Tomemos um exemplo simples e quase trivial: os fatos sobre a batalha de Waterloo são conhecidos em muitos detalhes e com minuciosa exatidão; mas os fatos ensinados na escola elementar serão totalmente distintos na Inglaterra, na França e na Alemanha. [...] Se os fatos fossem ensinados fielmente em ambos os países, não se fortaleceria o orgulho nacional na mesma medida, nenhuma das nações se sentiria muito segura da vitória na eventualidade de uma guerra e a disposição para guerrear diminuiria. É esse resultado que se precisa prevenir. Todo Estado quer promover o orgulho nacional e tem consciência de que isso não pode ser feito com uma história imparcial. Indefesas, as crianças aprendem distorções, supressões e sugestões. As ideias falsas sobre a história do mundo ensinadas nos vários países são de um tipo que encoraja o conflito e servem para manter vivo o nacionalismo fanático.

[...]

Exatamente a mesma coisa se aplica à religião. [...] Uma corporação religiosa existe pelo fato de todos os seus membros terem certas crenças definidas sobre assuntos cuja verdade é inverificável. Escolas dirigidas por corporações religiosas têm de prevenir que os jovens, curiosos por natureza, descubram que essas crenças definidas se confrontam com outras, não mais insensatas, e que muitos dos homens melhor qualificados para julgar acham que não há nenhuma evidência a favor de nenhuma crença definida.

[...]

A repressão da livre indagação será inevitável enquanto o propósito da educação for produzir crenças ao invés de pensamento, enquanto o propósito for compelir os jovens a sustentar opiniões assertivas sobre assuntos duvidosos ao invés de deixá-los ver a dúvida e se sentir encorajados à independência da mente.

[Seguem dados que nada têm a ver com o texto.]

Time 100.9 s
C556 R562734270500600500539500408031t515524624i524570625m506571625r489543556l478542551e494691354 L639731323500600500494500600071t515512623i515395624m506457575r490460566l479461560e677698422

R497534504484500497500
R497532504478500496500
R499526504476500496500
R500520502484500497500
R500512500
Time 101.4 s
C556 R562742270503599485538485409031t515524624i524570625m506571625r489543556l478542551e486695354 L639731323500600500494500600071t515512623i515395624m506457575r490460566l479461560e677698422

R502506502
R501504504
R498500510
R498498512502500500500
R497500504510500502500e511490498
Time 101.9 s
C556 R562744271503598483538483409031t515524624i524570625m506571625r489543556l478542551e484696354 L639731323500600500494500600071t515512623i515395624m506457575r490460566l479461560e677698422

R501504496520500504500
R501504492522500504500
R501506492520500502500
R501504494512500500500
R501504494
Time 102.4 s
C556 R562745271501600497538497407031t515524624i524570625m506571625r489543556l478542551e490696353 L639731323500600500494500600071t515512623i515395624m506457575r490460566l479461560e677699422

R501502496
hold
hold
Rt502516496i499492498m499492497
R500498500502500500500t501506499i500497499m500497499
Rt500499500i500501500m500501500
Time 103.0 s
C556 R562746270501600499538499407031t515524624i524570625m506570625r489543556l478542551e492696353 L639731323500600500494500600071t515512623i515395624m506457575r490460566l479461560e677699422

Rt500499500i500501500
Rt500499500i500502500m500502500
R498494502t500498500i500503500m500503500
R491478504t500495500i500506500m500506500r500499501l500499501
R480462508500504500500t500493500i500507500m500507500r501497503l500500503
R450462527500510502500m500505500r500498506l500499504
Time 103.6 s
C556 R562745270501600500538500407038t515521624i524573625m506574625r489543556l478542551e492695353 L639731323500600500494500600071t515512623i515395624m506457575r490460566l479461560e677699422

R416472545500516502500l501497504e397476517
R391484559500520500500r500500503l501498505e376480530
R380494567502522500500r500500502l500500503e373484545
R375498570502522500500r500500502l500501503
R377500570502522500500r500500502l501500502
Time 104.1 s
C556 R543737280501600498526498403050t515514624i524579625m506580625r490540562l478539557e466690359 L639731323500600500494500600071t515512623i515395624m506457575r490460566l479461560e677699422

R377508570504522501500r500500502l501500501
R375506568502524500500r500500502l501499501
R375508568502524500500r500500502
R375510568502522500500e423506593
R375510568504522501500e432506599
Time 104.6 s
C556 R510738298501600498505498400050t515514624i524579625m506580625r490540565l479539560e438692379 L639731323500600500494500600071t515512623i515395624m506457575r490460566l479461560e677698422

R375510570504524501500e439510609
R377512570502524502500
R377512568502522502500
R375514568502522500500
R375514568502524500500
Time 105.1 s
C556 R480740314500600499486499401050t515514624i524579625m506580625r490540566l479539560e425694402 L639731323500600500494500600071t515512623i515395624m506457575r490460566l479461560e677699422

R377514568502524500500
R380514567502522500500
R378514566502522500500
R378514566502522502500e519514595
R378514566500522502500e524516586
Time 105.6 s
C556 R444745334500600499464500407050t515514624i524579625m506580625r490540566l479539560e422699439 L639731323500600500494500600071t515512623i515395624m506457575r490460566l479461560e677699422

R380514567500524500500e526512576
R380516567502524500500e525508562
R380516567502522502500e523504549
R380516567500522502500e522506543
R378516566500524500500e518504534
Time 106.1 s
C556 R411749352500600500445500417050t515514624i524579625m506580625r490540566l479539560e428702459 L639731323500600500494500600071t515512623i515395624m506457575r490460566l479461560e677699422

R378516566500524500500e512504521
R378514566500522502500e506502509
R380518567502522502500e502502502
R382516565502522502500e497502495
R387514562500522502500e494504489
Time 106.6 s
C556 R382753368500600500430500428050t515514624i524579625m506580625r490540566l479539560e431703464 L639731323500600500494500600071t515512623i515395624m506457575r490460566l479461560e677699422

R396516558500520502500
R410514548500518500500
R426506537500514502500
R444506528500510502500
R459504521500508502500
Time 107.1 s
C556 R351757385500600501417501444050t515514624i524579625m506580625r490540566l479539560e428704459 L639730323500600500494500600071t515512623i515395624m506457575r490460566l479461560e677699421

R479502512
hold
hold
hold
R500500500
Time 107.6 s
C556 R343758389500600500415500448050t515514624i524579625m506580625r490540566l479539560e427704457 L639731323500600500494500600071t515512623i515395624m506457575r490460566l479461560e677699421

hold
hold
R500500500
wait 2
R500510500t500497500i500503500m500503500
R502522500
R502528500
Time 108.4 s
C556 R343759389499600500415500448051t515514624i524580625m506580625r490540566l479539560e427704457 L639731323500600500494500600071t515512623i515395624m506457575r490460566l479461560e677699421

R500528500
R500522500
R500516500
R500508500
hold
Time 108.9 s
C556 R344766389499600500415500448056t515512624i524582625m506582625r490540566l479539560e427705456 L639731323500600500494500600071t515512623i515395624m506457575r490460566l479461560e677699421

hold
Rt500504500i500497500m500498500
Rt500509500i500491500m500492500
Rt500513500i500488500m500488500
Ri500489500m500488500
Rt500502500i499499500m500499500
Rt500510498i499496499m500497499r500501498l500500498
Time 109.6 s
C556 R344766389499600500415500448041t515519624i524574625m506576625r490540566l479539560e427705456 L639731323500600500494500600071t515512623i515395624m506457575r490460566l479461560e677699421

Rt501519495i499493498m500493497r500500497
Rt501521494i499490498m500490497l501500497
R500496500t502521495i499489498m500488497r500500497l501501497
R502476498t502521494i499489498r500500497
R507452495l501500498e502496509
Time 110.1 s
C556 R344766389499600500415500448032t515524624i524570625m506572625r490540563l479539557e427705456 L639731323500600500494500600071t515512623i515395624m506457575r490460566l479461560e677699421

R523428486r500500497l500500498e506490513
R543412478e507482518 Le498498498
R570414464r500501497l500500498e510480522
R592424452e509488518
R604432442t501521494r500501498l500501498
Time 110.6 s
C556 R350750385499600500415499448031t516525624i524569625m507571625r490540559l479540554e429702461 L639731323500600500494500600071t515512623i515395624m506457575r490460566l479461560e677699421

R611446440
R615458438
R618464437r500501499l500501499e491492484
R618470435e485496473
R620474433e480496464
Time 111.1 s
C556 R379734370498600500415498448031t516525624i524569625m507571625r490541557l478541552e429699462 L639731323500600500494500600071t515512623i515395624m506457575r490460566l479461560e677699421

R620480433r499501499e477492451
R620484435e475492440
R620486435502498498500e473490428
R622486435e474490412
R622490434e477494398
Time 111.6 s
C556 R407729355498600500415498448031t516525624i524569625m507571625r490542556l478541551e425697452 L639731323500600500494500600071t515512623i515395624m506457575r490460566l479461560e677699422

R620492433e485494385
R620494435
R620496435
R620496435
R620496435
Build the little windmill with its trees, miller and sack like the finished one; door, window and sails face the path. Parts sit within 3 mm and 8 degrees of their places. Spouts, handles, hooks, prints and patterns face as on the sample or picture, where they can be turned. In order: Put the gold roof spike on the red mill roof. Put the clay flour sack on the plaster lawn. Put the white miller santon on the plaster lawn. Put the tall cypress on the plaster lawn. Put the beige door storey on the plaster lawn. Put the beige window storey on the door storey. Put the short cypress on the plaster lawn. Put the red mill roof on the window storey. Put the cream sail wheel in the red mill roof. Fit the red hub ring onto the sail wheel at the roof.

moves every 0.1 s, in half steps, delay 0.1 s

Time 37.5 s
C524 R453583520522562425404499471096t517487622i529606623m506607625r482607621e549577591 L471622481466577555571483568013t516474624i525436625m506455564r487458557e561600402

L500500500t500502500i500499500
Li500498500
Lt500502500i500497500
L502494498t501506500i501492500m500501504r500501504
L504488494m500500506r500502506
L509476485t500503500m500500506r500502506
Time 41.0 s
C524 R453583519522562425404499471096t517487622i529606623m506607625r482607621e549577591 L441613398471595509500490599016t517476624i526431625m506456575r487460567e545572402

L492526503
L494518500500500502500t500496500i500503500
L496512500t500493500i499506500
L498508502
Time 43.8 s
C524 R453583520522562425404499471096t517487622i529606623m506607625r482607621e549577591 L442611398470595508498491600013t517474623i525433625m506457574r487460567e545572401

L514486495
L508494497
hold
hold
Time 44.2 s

A educação deve nutrir o desejo de verdade, não a convicção de que um credo em particular é a verdade. Mas são os credos o que mantém os homens unidos em organizações para a luta: Igrejas, Estados, partidos políticos. É a intensidade da crença em um credo o que produz a eficiência na luta: a vitória vem para quem sente a certeza mais forte sobre os assuntos nos quais a dúvida é a única atitude racional. Para produzir essa intensidade da crença e essa eficiência na luta, a natureza da criança é pervertida e seu modo de ver fica deformado pelo cultivo de inibições que são um obstáculo ao crescimento de novas ideias. Aquelas cujas mentes não são muito ativas apresentam como resultado a onipotência do preconceito; já aquelas cujo pensamento não pode ser de todo assassinado se tornam cínicos, intelectualmente desesperançados, destrutivamente críticos, capazes de fazer que tudo pareça tolo, incapazes de suprir os impulsos criativos que destroem nos outros.

[...]

A aceitação passiva da sabedoria do professor é fácil para a maioria dos garotos e garotas. Não implica nenhum esforço de pensamento independente e parece racional, porque o professor sabe mais do que os alunos; além disso, é uma maneira de ganhar a preferência do professor, a menos que ele seja um homem muito excepcional. Mesmo assim, o hábito da aceitação passiva será desastroso para a vida futura. É esse hábito que faz os homens procurarem um líder e aceitarem como líder quem quer que se estabeleça em tal posição. É ele que constrói o poder de igrejas, governos, bancadas partidárias e todas as outras organizações pelas quais os homens comuns são iludidos a apoiar sistemas antigos e prejudiciais à nação e a si próprios. É possível que não houvesse muita independência de pensamento, mesmo se a educação fizesse de tudo para promovê-la; mas certamente haveria mais do que hoje. Se o objetivo fosse fazer os alunos pensarem, em vez de fazê-los aceitar determinadas conclusões, a educação seria conduzida de um jeito bem diferente: haveria menos pressa na instrução e mais discussão, mais ocasiões para encorajar os alunos a se expressarem, mais tentativas de fazer a educação se ocupar de assuntos pelos quais os alunos sentissem algum interesse.